Closed jchiang87 closed 5 years ago
You'll need a local copy of the opsim_db file to use it.
I'm probably going to build a singularity image to play around with this a little and see how it works. My understanding is that what this code is designed to do is look at the geometry for DC2 and only append detectors to the sensor list IF they are within that geometry.
I'm guessing at this point we do not need to check that objects >= minsource to proceed with analysis if this works, though I think this does mean that we will be including quite a bit of edge sensors on the first pass that would not have sufficient objects (e.g. one or two corners in the simulation space because most of the detector is off the side). I'll do some testing though to see how much the two methods vary.
We can add an exclusion region just inside the simulation region border to effectively reduce the simulation area to avoid sensors on the edge with small overlap with the actual simulation region. The range checks in the Run20Region.contains
method would just need some modification.
@danielsf If you have time, could you have a look at the trim_sensors.py
script please? It's intended to find all sensors for a given visit that have any overlap with the DC2 WFD region. Thanks!
If I may be paranoid: trim_sensors
won't catch the case where the corner of the cosmoDC2 region is inside a sensor, but no corners of the sensor are inside the cosmoDC2 region. Obviously, if that happens, we won't lose much area by not simulating the sensor.

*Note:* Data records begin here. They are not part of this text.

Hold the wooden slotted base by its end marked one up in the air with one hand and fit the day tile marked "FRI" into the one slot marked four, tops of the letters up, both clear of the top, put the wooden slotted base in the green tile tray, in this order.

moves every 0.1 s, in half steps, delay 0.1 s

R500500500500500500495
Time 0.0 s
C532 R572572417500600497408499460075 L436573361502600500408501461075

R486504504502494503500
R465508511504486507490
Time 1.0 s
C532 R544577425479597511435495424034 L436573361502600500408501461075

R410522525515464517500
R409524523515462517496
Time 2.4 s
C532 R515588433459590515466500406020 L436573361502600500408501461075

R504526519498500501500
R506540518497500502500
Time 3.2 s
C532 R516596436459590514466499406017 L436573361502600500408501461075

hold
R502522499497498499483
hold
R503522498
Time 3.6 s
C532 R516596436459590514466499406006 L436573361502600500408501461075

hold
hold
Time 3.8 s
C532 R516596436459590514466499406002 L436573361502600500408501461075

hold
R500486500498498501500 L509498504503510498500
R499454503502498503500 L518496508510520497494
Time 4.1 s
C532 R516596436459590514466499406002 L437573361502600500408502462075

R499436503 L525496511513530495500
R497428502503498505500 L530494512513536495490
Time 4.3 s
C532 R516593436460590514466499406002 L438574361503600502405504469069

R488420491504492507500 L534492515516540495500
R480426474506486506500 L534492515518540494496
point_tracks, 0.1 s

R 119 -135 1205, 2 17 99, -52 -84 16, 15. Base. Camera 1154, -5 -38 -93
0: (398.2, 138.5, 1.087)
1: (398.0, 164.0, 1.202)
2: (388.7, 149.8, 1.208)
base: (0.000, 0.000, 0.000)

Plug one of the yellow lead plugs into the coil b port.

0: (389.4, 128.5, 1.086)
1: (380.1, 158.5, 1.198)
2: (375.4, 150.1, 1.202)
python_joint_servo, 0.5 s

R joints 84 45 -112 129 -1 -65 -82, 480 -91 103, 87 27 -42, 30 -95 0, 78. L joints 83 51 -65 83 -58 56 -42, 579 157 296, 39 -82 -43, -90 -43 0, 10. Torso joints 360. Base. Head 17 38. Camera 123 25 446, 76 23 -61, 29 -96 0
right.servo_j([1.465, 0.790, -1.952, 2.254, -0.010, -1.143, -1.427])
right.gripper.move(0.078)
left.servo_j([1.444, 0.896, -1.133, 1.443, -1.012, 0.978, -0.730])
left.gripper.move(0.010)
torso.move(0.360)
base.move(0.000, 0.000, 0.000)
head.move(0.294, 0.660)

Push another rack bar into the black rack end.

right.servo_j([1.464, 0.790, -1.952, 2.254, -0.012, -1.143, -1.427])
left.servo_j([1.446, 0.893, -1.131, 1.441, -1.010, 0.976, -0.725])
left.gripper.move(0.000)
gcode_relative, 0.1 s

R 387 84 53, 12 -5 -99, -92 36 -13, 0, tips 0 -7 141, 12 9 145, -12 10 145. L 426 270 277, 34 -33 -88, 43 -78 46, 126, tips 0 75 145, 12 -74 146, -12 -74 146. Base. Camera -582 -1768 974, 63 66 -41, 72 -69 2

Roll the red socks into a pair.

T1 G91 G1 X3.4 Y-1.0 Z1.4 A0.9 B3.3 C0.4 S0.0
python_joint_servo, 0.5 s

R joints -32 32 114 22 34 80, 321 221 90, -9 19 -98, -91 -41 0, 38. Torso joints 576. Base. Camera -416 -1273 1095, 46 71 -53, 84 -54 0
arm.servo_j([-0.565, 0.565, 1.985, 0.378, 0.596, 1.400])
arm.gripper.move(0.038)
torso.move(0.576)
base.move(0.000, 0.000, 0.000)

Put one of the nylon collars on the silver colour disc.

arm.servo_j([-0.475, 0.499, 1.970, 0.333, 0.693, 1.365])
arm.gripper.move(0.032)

If we actually care, we could just run the same if any([contains(*corner)...
test testing if the corners of cosmoDC2 fall inside the sensor. That may be a lot slower thought, and we're probably not talking about a lot of visits.
Thanks, Scott. I'm thinking we wouldn't care if we missed the occasional sensor on the corner, but a work around that might not be too slow would be to consider the box aligned in RA, DEC that contained each sensor, e.g., bounded by the min/max RA/DEC values, and we just check if the simulation region corners were within those bounds. We'd get the occasional "extra" corner sensor, but we wouldn't miss any, and it would be relatively cheap to compute.
Sounds good to me
Just to add in a quick comment - it runs blistering faster on the log-in node compared to the old version. I think a bit of slowdown should be perfectly reasonable to deal with, if it catches some of these missing corners.
@villarrealas How are you using or planning to use the new trim_sensors.py
code? We should merge this branch or close it. If the latter, then I plan to move the trim_sensors.py module elsewhere (which we may want to do anyway) so that Tom can use it in the phosim pipeline.
Sorry for not getting to this sooner. We should get this merged ASAP for the workflow. I think the only thing that needs to be changed is this modification to instcat_trimmer, which is basically just deleting a large chunk of no longer relevant code. I am going to resolve that conflict and merge.
@villarrealas This finds the sensors that have at least one corner within the nominal simulation region. See https://docs.google.com/document/d/18nNVImxGioQ3tcLFMRr67G_jpOzCIOdar9bjqChueQg/edit for the definition of the Run2.0 region.
Feel free to modify it. I haven't tested it against the current code.